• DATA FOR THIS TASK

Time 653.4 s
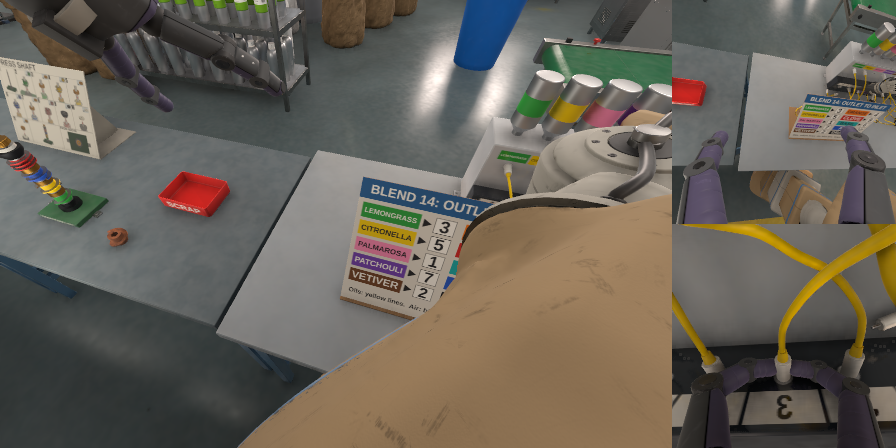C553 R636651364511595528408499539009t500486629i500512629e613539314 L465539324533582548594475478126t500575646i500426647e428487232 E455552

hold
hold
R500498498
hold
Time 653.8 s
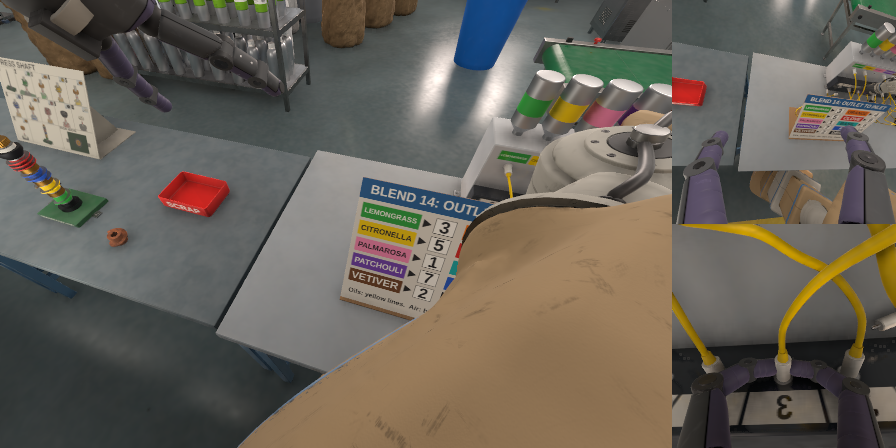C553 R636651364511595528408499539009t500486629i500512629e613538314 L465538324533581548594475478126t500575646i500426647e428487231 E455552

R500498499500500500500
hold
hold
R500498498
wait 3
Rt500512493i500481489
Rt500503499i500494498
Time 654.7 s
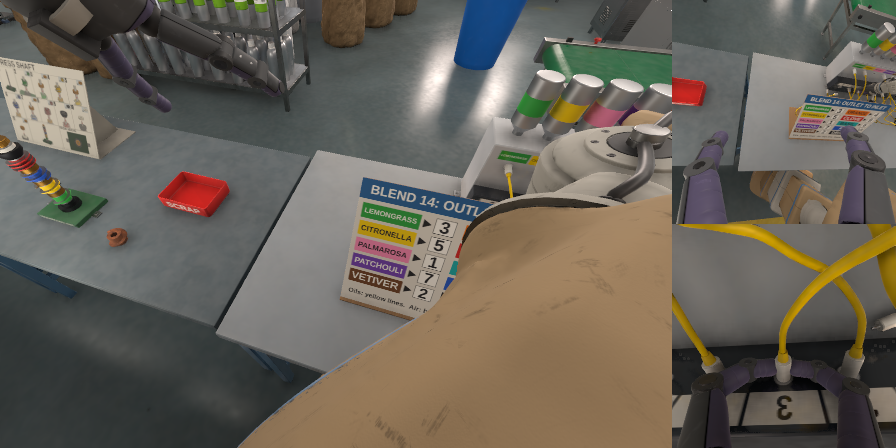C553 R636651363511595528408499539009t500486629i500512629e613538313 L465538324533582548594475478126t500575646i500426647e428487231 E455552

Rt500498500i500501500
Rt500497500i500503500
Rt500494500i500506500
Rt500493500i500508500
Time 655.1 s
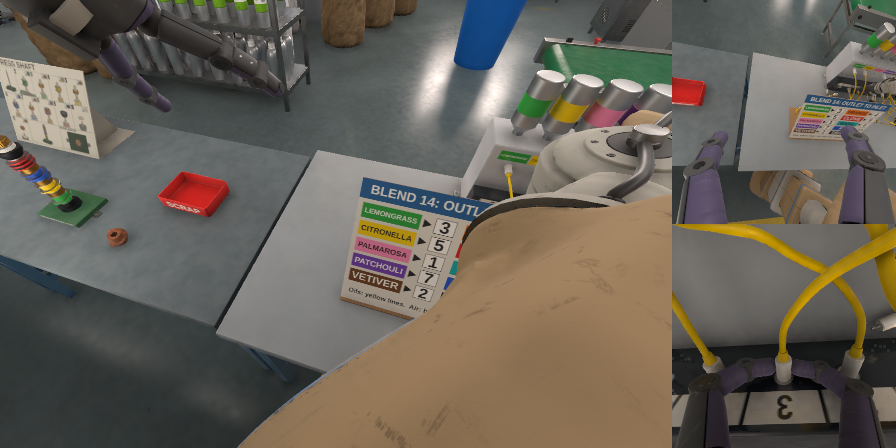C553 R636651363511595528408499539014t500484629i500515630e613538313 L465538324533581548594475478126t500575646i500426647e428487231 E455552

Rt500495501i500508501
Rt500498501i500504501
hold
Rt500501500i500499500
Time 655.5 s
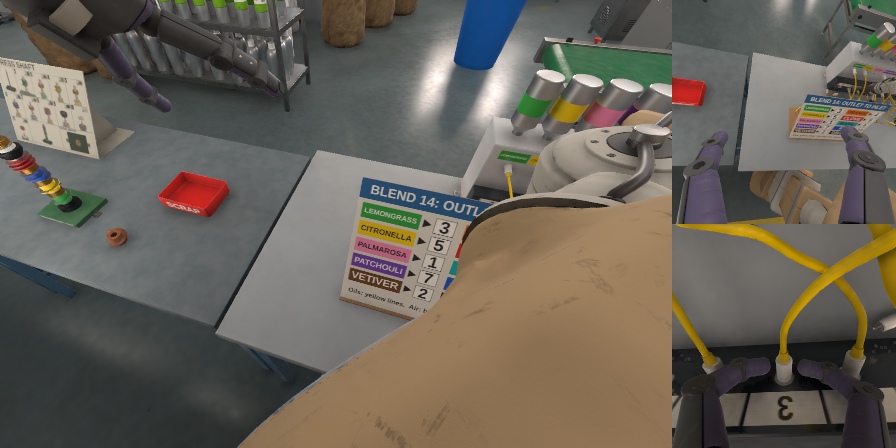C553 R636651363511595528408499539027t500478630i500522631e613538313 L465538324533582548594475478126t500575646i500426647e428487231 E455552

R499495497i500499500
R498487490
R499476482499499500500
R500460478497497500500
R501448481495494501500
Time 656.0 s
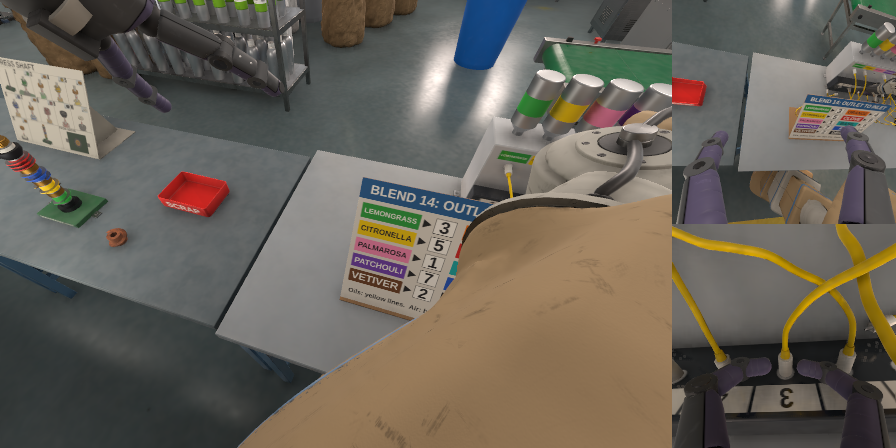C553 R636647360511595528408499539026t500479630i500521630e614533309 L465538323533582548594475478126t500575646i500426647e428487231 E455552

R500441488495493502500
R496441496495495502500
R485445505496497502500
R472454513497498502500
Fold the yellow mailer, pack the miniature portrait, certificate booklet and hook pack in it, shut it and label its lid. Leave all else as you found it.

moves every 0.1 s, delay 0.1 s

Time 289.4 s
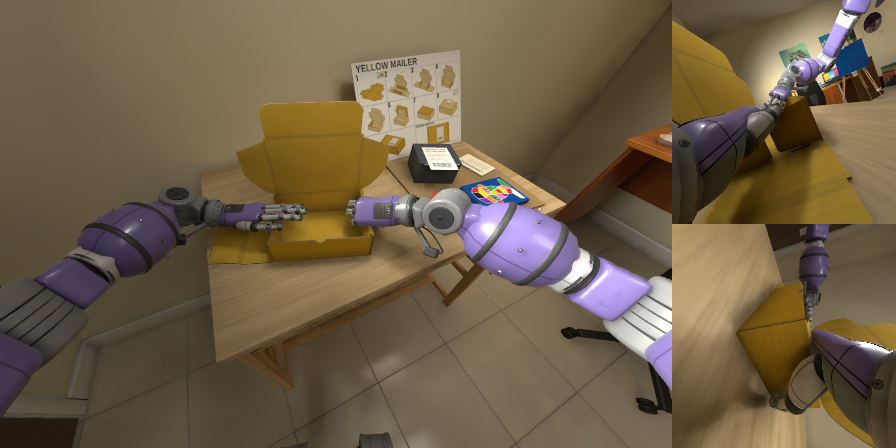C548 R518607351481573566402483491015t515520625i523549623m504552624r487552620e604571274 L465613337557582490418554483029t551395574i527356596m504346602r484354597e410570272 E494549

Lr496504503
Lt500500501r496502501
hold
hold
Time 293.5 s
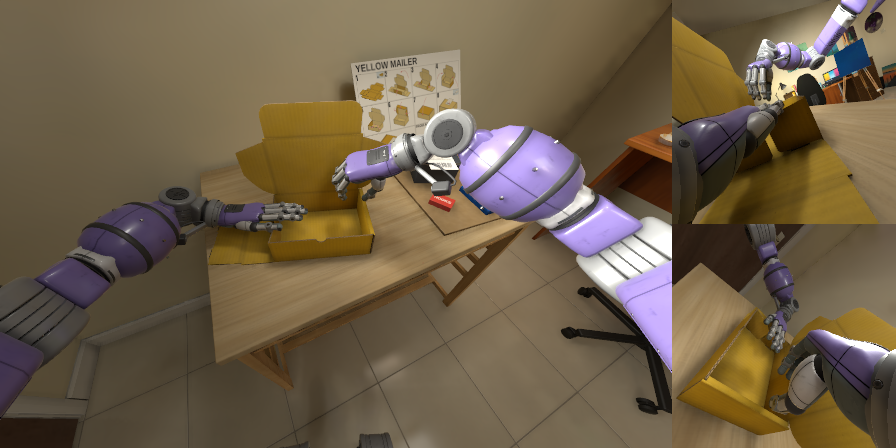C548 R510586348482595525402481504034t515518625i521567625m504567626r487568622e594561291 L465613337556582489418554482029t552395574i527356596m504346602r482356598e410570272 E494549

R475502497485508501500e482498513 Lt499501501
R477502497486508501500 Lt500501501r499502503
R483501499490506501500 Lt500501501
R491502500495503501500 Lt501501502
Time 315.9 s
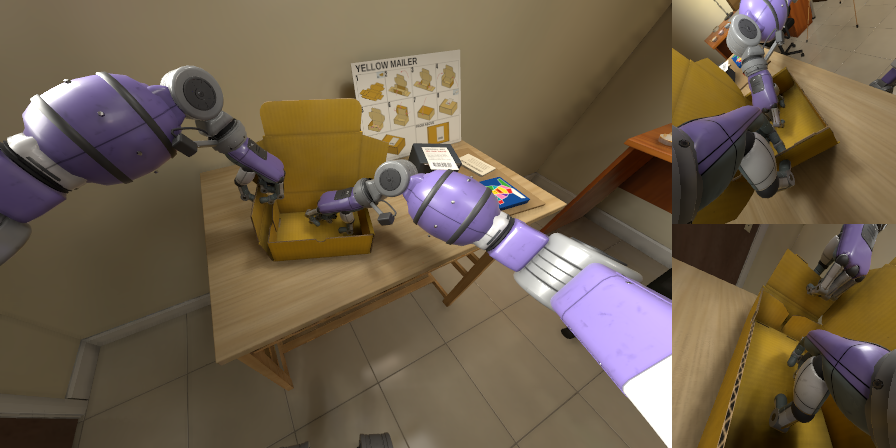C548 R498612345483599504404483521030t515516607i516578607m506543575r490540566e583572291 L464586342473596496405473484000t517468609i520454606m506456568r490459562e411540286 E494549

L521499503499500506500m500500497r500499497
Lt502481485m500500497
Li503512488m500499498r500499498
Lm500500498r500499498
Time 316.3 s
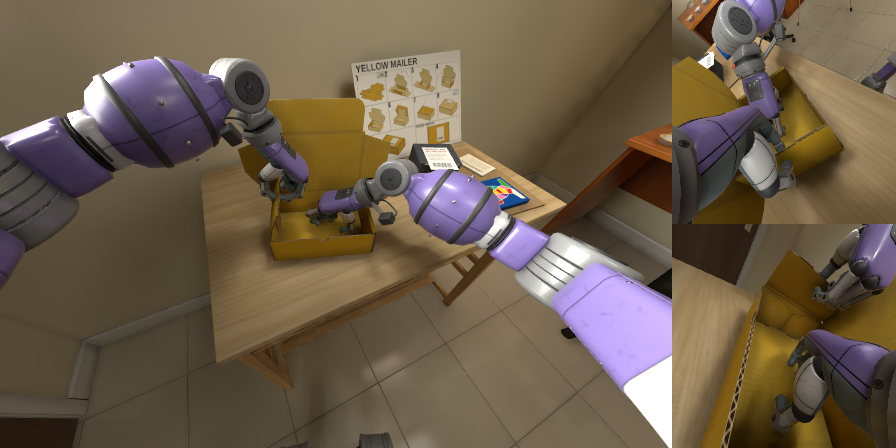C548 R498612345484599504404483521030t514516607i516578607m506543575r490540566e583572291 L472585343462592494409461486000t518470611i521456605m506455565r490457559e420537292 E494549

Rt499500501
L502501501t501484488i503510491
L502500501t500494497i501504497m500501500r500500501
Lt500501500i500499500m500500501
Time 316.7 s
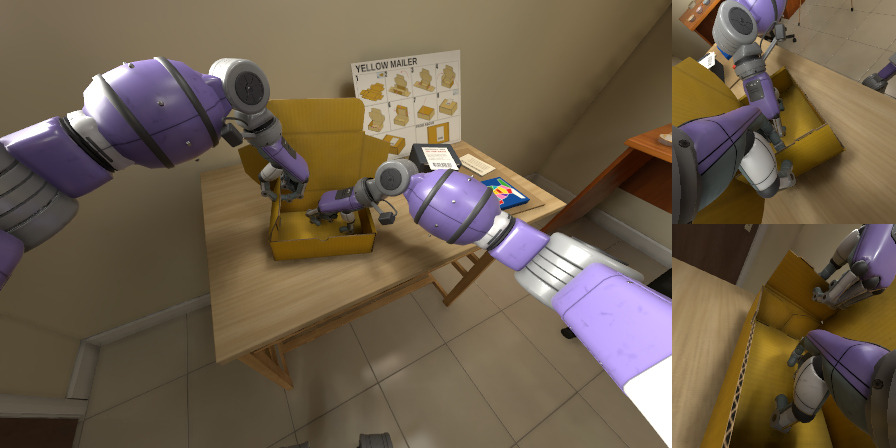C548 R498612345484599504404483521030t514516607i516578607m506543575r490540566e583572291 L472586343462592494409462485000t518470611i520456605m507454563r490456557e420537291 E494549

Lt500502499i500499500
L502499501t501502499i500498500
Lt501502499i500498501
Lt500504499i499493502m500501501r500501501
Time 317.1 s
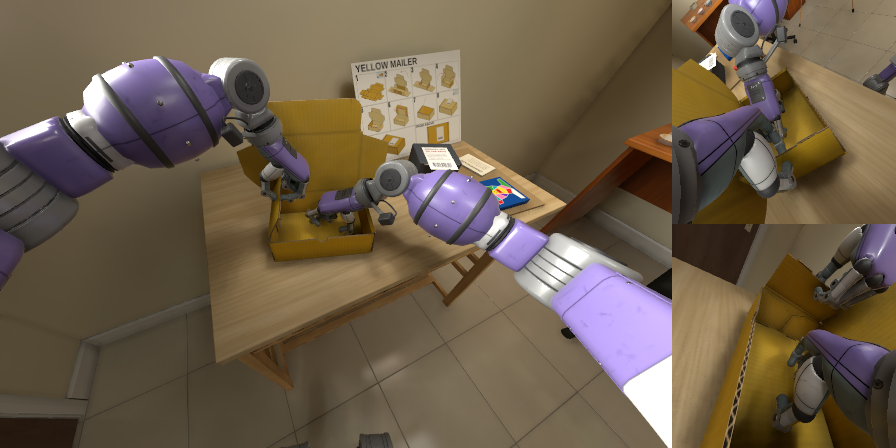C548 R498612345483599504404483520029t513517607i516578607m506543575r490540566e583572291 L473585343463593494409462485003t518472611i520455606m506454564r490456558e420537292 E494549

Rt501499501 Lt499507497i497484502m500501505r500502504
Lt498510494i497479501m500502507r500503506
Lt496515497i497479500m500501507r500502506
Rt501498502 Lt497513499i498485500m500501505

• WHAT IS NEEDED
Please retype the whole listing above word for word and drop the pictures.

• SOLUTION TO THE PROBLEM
Time 653.4 s
C553 R636651364511595528408499539009t500486629i500512629e613539314 L465539324533582548594475478126t500575646i500426647e428487232 E455552

hold
hold
R500498498
hold
Time 653.8 s
C553 R636651364511595528408499539009t500486629i500512629e613538314 L465538324533581548594475478126t500575646i500426647e428487231 E455552

R500498499500500500500
hold
hold
R500498498
wait 3
Rt500512493i500481489
Rt500503499i500494498
Time 654.7 s
C553 R636651363511595528408499539009t500486629i500512629e613538313 L465538324533582548594475478126t500575646i500426647e428487231 E455552

Rt500498500i500501500
Rt500497500i500503500
Rt500494500i500506500
Rt500493500i500508500
Time 655.1 s
C553 R636651363511595528408499539014t500484629i500515630e613538313 L465538324533581548594475478126t500575646i500426647e428487231 E455552

Rt500495501i500508501
Rt500498501i500504501
hold
Rt500501500i500499500
Time 655.5 s
C553 R636651363511595528408499539027t500478630i500522631e613538313 L465538324533582548594475478126t500575646i500426647e428487231 E455552

R499495497i500499500
R498487490
R499476482499499500500
R500460478497497500500
R501448481495494501500
Time 656.0 s
C553 R636647360511595528408499539026t500479630i500521630e614533309 L465538323533582548594475478126t500575646i500426647e428487231 E455552

R500441488495493502500
R496441496495495502500
R485445505496497502500
R472454513497498502500
Fold the yellow mailer, pack the miniature portrait, certificate booklet and hook pack in it, shut it and label its lid. Leave all else as you found it.

moves every 0.1 s, delay 0.1 s

Time 289.4 s
C548 R518607351481573566402483491015t515520625i523549623m504552624r487552620e604571274 L465613337557582490418554483029t551395574i527356596m504346602r484354597e410570272 E494549

Lr496504503
Lt500500501r496502501
hold
hold
Time 293.5 s
C548 R510586348482595525402481504034t515518625i521567625m504567626r487568622e594561291 L465613337556582489418554482029t552395574i527356596m504346602r482356598e410570272 E494549

R475502497485508501500e482498513 Lt499501501
R477502497486508501500 Lt500501501r499502503
R483501499490506501500 Lt500501501
R491502500495503501500 Lt501501502
Time 315.9 s
C548 R498612345483599504404483521030t515516607i516578607m506543575r490540566e583572291 L464586342473596496405473484000t517468609i520454606m506456568r490459562e411540286 E494549

L521499503499500506500m500500497r500499497
Lt502481485m500500497
Li503512488m500499498r500499498
Lm500500498r500499498
Time 316.3 s
C548 R498612345484599504404483521030t514516607i516578607m506543575r490540566e583572291 L472585343462592494409461486000t518470611i521456605m506455565r490457559e420537292 E494549

Rt499500501
L502501501t501484488i503510491
L502500501t500494497i501504497m500501500r500500501
Lt500501500i500499500m500500501
Time 316.7 s
C548 R498612345484599504404483521030t514516607i516578607m506543575r490540566e583572291 L472586343462592494409462485000t518470611i520456605m507454563r490456557e420537291 E494549

Lt500502499i500499500
L502499501t501502499i500498500
Lt501502499i500498501
Lt500504499i499493502m500501501r500501501
Time 317.1 s
C548 R498612345483599504404483520029t513517607i516578607m506543575r490540566e583572291 L473585343463593494409462485003t518472611i520455606m506454564r490456558e420537292 E494549

Rt501499501 Lt499507497i497484502m500501505r500502504
Lt498510494i497479501m500502507r500503506
Lt496515497i497479500m500501507r500502506
Rt501498502 Lt497513499i498485500m500501505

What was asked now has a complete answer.